Major-General Sir Digby Inglis Shuttleworth KCIE CB CBE DSO (23 August 1876 – 15 May 1948) was a senior British Indian Army officer.

==Military career==
Born on 23 August 1876, Digby Shuttleworth was educated at Bedford School, and joined the 3rd Gurkha Rifles in 1898. He served in India between 1912 and 1916, in Mesopotamia and Iran, and commanded the 39th Infantry Brigade in the Caucasus, as well as the 83rd Infantry Brigade, Army of the Black Sea, between 1917 and 1919. He was President of the Allied Commission of Control, Ottoman War Office, in 1920, and Commander of the 83rd Infantry Brigade during the Chanak Crisis, between 1920 and 1923. He was promoted to the rank of major general in 1929, was Deputy Adjutant and Quartermaster General, Northern Command, India, between 1930 and 1932, and Commander, Kohat District, between 1932 and 1936.
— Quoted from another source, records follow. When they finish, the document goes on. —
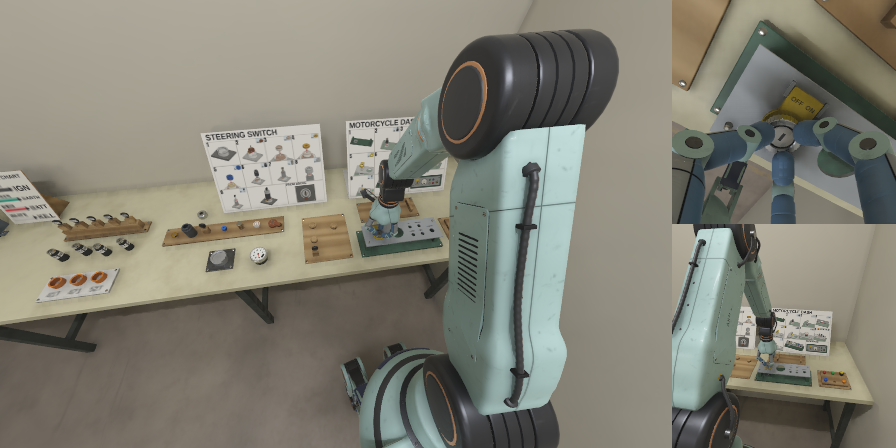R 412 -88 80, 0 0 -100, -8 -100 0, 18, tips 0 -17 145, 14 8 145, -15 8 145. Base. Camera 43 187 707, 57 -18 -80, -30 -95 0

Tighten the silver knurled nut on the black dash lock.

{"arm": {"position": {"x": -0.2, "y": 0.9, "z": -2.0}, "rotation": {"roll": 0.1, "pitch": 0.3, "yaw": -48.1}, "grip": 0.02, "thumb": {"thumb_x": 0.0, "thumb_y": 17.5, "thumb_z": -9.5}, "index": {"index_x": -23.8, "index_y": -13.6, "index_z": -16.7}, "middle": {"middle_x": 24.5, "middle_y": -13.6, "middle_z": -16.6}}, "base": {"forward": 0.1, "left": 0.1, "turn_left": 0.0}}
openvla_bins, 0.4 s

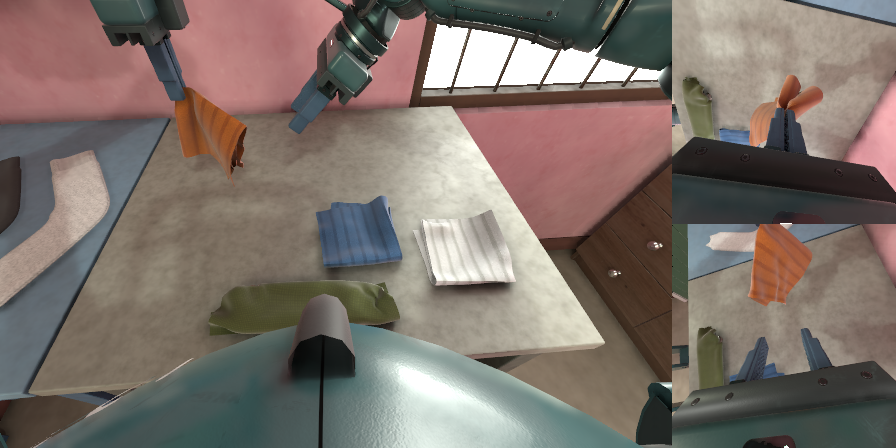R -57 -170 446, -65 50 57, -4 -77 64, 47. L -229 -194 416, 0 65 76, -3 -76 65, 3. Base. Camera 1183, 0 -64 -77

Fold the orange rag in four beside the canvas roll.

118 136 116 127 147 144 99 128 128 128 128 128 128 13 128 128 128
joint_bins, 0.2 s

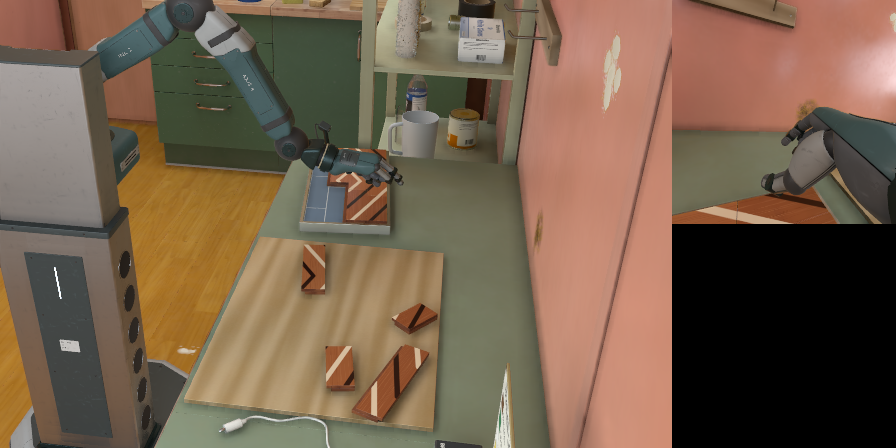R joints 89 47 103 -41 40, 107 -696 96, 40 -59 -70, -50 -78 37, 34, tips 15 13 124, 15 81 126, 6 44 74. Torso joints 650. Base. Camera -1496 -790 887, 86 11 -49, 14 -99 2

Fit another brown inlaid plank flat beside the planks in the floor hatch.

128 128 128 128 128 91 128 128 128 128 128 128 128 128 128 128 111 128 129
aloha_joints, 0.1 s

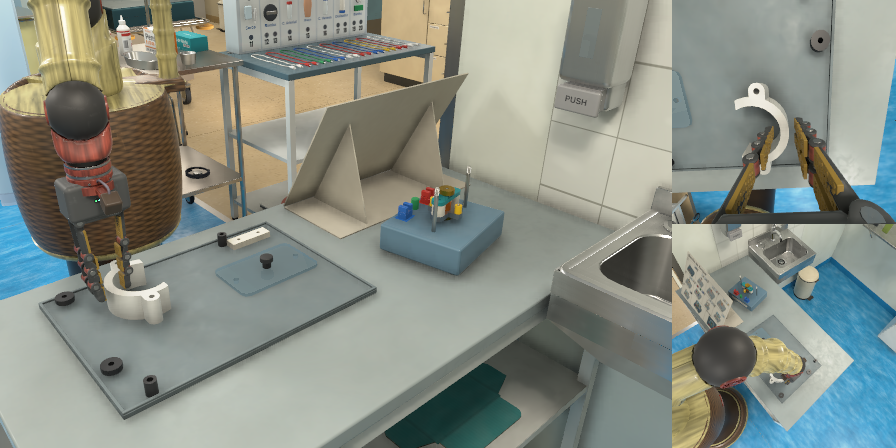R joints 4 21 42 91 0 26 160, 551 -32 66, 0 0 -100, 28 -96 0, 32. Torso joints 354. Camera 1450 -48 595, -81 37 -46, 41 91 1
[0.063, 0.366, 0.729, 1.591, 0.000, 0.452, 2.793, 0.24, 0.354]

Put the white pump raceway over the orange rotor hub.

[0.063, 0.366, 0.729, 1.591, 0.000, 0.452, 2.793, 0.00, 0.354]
Major General Sir Digby Shutleworth became a Commander of the Order of the British Empire in 1919, a Companion of the Order of the Bath in 1925, and a Knight Commander of the Order of the Indian Empire in 1937. He retired from the British Indian Army in 1936 and died on 15 May 1948.

His older brother was A. R. B. Shuttleworth.